One of the commonest traditional ideas about art is that it involves the exercise of some kind of skill. It is as if a craft skill, woodcarving for example, or goldsmithing, could be taken to such a pitch of perfection that the resulting object transcended its original category and ascended into the category of ‘art’.

The post-Renaissance Academic tradition was largely about codifying the kinds of skills in the manipulation of a relatively restricted range of media that could result in producing a work of art. By way of distinction from ‘mere’ craft skill, however, the practice also involved the exercise of intellectual control: one thinks of ‘learned’ artists such as Poussin or Rubens. The concept of ‘fine art’ or ‘high art’ that was in place by the eighteenth century was quite exclusive – excluding many practices such as the ‘lesser arts’ or crafts that previously had counted as art, and by extension also excluding many practices of visual culture from around the world, past and present alike.

By contrast, the avant-garde tradition of ‘modern art’, and subsequently the contemporary development of so-called ‘postmodernist’ art have shown how the category of ‘art’ can survive and prosper even when divested of any craft-related concept of skill.
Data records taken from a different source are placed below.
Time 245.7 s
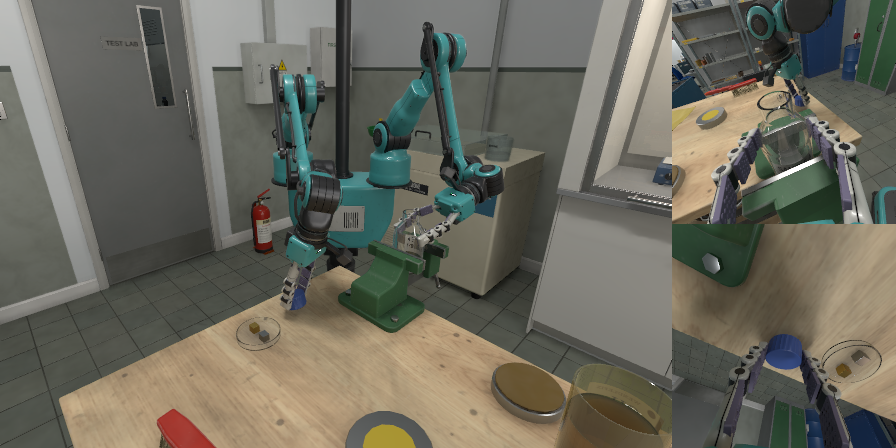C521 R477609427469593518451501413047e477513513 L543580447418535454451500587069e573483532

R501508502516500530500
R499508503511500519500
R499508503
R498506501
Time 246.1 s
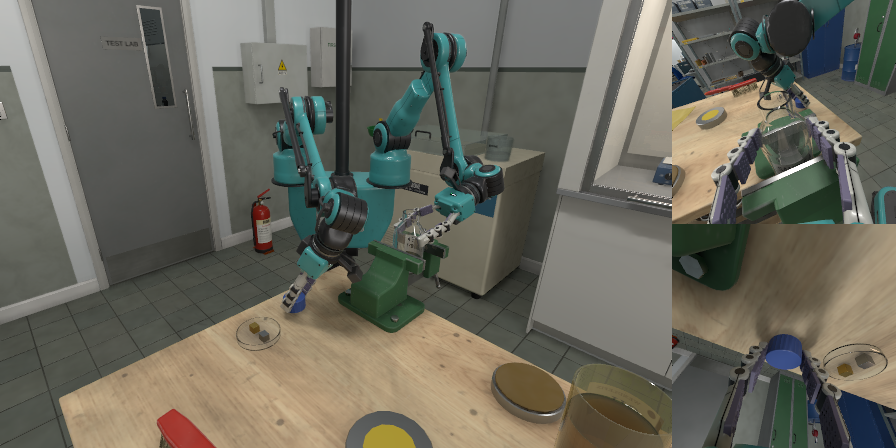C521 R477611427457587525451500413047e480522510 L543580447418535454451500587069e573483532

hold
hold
In the late nineteenth and early twentieth centuries learning and skill became the negative signifiers of academicism, increasingly trumped by individualistic notions of sincerity, spontaneity and feeling. In the later twentieth century, manual or craft skills became widely associated with more or less archaic ‘artisanal’ forms of production, and artists turned to contemporary modes such as industrial fabrication and mass production, or even the rejection of material production at all.

The expansion in the concept of art should have made us sensitive about offering exclusive definitions of what is and isn’t, can and can’t be ‘art’. Nonetheless, it is worth emphasising two important features of our modern thinking about art in order to highlight the differences and difficulties we encounter with ancient Egyptian art: autonomy and artistic authors.